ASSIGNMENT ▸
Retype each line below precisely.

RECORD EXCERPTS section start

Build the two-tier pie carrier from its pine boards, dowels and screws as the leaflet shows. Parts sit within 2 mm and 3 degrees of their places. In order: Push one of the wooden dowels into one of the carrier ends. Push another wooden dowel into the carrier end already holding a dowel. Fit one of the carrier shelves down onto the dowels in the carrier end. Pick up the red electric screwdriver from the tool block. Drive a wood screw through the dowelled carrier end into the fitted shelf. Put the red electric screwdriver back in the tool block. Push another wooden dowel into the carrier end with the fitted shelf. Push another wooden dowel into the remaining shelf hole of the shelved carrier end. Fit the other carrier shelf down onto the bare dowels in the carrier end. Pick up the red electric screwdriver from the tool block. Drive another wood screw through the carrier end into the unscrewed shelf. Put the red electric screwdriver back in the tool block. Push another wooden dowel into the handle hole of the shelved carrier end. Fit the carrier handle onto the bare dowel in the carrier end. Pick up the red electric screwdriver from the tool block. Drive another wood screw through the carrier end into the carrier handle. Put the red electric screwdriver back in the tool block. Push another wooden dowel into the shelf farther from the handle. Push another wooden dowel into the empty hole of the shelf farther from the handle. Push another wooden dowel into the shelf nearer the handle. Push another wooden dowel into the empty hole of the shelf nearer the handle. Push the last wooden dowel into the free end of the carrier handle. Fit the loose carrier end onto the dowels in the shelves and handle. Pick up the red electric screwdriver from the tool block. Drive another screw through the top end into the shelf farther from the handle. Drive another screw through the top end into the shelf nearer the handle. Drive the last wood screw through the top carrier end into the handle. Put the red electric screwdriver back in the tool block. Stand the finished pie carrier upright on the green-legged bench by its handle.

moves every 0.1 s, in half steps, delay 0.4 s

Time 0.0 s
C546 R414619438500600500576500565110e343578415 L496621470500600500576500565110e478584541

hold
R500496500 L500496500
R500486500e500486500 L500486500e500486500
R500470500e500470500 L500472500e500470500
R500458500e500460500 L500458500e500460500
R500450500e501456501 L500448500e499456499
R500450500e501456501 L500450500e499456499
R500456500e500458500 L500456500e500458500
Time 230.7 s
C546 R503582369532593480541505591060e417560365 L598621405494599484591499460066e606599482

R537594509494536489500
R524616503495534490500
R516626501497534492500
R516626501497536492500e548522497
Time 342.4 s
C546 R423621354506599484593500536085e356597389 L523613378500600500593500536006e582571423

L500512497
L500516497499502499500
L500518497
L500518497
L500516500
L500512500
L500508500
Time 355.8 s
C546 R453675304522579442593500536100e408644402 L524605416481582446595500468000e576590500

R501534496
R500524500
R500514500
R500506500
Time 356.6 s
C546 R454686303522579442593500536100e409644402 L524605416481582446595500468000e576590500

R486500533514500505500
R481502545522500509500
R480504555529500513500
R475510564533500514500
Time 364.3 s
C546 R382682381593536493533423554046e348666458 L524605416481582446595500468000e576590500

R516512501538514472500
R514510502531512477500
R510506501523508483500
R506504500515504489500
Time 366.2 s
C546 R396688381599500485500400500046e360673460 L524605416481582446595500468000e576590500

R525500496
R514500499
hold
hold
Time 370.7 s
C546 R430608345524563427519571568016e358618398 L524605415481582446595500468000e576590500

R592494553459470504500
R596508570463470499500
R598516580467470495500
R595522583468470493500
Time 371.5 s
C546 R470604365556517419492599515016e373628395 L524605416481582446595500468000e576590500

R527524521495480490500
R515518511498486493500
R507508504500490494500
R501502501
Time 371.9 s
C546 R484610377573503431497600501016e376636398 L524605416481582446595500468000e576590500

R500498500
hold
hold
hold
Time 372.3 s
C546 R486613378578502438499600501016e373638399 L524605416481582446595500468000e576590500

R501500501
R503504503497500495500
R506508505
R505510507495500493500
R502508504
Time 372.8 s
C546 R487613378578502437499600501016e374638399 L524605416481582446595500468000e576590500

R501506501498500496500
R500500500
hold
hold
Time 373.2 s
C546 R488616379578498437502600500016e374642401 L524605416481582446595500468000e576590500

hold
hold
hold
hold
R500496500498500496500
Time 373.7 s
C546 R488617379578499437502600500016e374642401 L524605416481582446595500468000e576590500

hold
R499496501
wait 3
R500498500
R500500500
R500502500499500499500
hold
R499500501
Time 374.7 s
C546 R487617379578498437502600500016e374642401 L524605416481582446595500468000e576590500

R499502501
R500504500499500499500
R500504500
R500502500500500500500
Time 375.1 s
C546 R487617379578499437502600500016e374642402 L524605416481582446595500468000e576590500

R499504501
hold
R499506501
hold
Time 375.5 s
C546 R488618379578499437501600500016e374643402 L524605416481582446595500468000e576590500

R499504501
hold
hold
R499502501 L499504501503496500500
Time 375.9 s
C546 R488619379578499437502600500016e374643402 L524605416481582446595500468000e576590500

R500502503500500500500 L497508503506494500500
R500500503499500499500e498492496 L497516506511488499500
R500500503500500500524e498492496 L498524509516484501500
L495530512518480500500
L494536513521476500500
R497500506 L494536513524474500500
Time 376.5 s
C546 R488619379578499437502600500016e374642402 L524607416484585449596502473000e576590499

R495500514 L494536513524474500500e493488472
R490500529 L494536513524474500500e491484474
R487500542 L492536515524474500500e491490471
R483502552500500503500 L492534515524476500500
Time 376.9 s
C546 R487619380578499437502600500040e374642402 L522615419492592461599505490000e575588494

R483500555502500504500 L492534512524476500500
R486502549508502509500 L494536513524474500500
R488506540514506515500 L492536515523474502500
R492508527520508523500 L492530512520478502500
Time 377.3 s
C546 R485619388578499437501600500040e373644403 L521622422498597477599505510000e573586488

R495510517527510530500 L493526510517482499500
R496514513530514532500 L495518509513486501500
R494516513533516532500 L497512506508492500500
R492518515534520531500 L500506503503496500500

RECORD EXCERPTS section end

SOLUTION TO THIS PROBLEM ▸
Build the two-tier pie carrier from its pine boards, dowels and screws as the leaflet shows. Parts sit within 2 mm and 3 degrees of their places. In order: Push one of the wooden dowels into one of the carrier ends. Push another wooden dowel into the carrier end already holding a dowel. Fit one of the carrier shelves down onto the dowels in the carrier end. Pick up the red electric screwdriver from the tool block. Drive a wood screw through the dowelled carrier end into the fitted shelf. Put the red electric screwdriver back in the tool block. Push another wooden dowel into the carrier end with the fitted shelf. Push another wooden dowel into the remaining shelf hole of the shelved carrier end. Fit the other carrier shelf down onto the bare dowels in the carrier end. Pick up the red electric screwdriver from the tool block. Drive another wood screw through the carrier end into the unscrewed shelf. Put the red electric screwdriver back in the tool block. Push another wooden dowel into the handle hole of the shelved carrier end. Fit the carrier handle onto the bare dowel in the carrier end. Pick up the red electric screwdriver from the tool block. Drive another wood screw through the carrier end into the carrier handle. Put the red electric screwdriver back in the tool block. Push another wooden dowel into the shelf farther from the handle. Push another wooden dowel into the empty hole of the shelf farther from the handle. Push another wooden dowel into the shelf nearer the handle. Push another wooden dowel into the empty hole of the shelf nearer the handle. Push the last wooden dowel into the free end of the carrier handle. Fit the loose carrier end onto the dowels in the shelves and handle. Pick up the red electric screwdriver from the tool block. Drive another screw through the top end into the shelf farther from the handle. Drive another screw through the top end into the shelf nearer the handle. Drive the last wood screw through the top carrier end into the handle. Put the red electric screwdriver back in the tool block. Stand the finished pie carrier upright on the green-legged bench by its handle.

moves every 0.1 s, in half steps, delay 0.4 s

Time 0.0 s
C546 R414619438500600500576500565110e343578415 L496621470500600500576500565110e478584541

hold
R500496500 L500496500
R500486500e500486500 L500486500e500486500
R500470500e500470500 L500472500e500470500
R500458500e500460500 L500458500e500460500
R500450500e501456501 L500448500e499456499
R500450500e501456501 L500450500e499456499
R500456500e500458500 L500456500e500458500
Time 230.7 s
C546 R503582369532593480541505591060e417560365 L598621405494599484591499460066e606599482

R537594509494536489500
R524616503495534490500
R516626501497534492500
R516626501497536492500e548522497
Time 342.4 s
C546 R423621354506599484593500536085e356597389 L523613378500600500593500536006e582571423

L500512497
L500516497499502499500
L500518497
L500518497
L500516500
L500512500
L500508500
Time 355.8 s
C546 R453675304522579442593500536100e408644402 L524605416481582446595500468000e576590500

R501534496
R500524500
R500514500
R500506500
Time 356.6 s
C546 R454686303522579442593500536100e409644402 L524605416481582446595500468000e576590500

R486500533514500505500
R481502545522500509500
R480504555529500513500
R475510564533500514500
Time 364.3 s
C546 R382682381593536493533423554046e348666458 L524605416481582446595500468000e576590500

R516512501538514472500
R514510502531512477500
R510506501523508483500
R506504500515504489500
Time 366.2 s
C546 R396688381599500485500400500046e360673460 L524605416481582446595500468000e576590500

R525500496
R514500499
hold
hold
Time 370.7 s
C546 R430608345524563427519571568016e358618398 L524605415481582446595500468000e576590500

R592494553459470504500
R596508570463470499500
R598516580467470495500
R595522583468470493500
Time 371.5 s
C546 R470604365556517419492599515016e373628395 L524605416481582446595500468000e576590500

R527524521495480490500
R515518511498486493500
R507508504500490494500
R501502501
Time 371.9 s
C546 R484610377573503431497600501016e376636398 L524605416481582446595500468000e576590500

R500498500
hold
hold
hold
Time 372.3 s
C546 R486613378578502438499600501016e373638399 L524605416481582446595500468000e576590500

R501500501
R503504503497500495500
R506508505
R505510507495500493500
R502508504
Time 372.8 s
C546 R487613378578502437499600501016e374638399 L524605416481582446595500468000e576590500

R501506501498500496500
R500500500
hold
hold
Time 373.2 s
C546 R488616379578498437502600500016e374642401 L524605416481582446595500468000e576590500

hold
hold
hold
hold
R500496500498500496500
Time 373.7 s
C546 R488617379578499437502600500016e374642401 L524605416481582446595500468000e576590500

hold
R499496501
wait 3
R500498500
R500500500
R500502500499500499500
hold
R499500501
Time 374.7 s
C546 R487617379578498437502600500016e374642401 L524605416481582446595500468000e576590500

R499502501
R500504500499500499500
R500504500
R500502500500500500500
Time 375.1 s
C546 R487617379578499437502600500016e374642402 L524605416481582446595500468000e576590500

R499504501
hold
R499506501
hold
Time 375.5 s
C546 R488618379578499437501600500016e374643402 L524605416481582446595500468000e576590500

R499504501
hold
hold
R499502501 L499504501503496500500
Time 375.9 s
C546 R488619379578499437502600500016e374643402 L524605416481582446595500468000e576590500

R500502503500500500500 L497508503506494500500
R500500503499500499500e498492496 L497516506511488499500
R500500503500500500524e498492496 L498524509516484501500
L495530512518480500500
L494536513521476500500
R497500506 L494536513524474500500
Time 376.5 s
C546 R488619379578499437502600500016e374642402 L524607416484585449596502473000e576590499

R495500514 L494536513524474500500e493488472
R490500529 L494536513524474500500e491484474
R487500542 L492536515524474500500e491490471
R483502552500500503500 L492534515524476500500
Time 376.9 s
C546 R487619380578499437502600500040e374642402 L522615419492592461599505490000e575588494

R483500555502500504500 L492534512524476500500
R486502549508502509500 L494536513524474500500
R488506540514506515500 L492536515523474502500
R492508527520508523500 L492530512520478502500
Time 377.3 s
C546 R485619388578499437501600500040e373644403 L521622422498597477599505510000e573586488

R495510517527510530500 L493526510517482499500
R496514513530514532500 L495518509513486501500
R494516513533516532500 L497512506508492500500
R492518515534520531500 L500506503503496500500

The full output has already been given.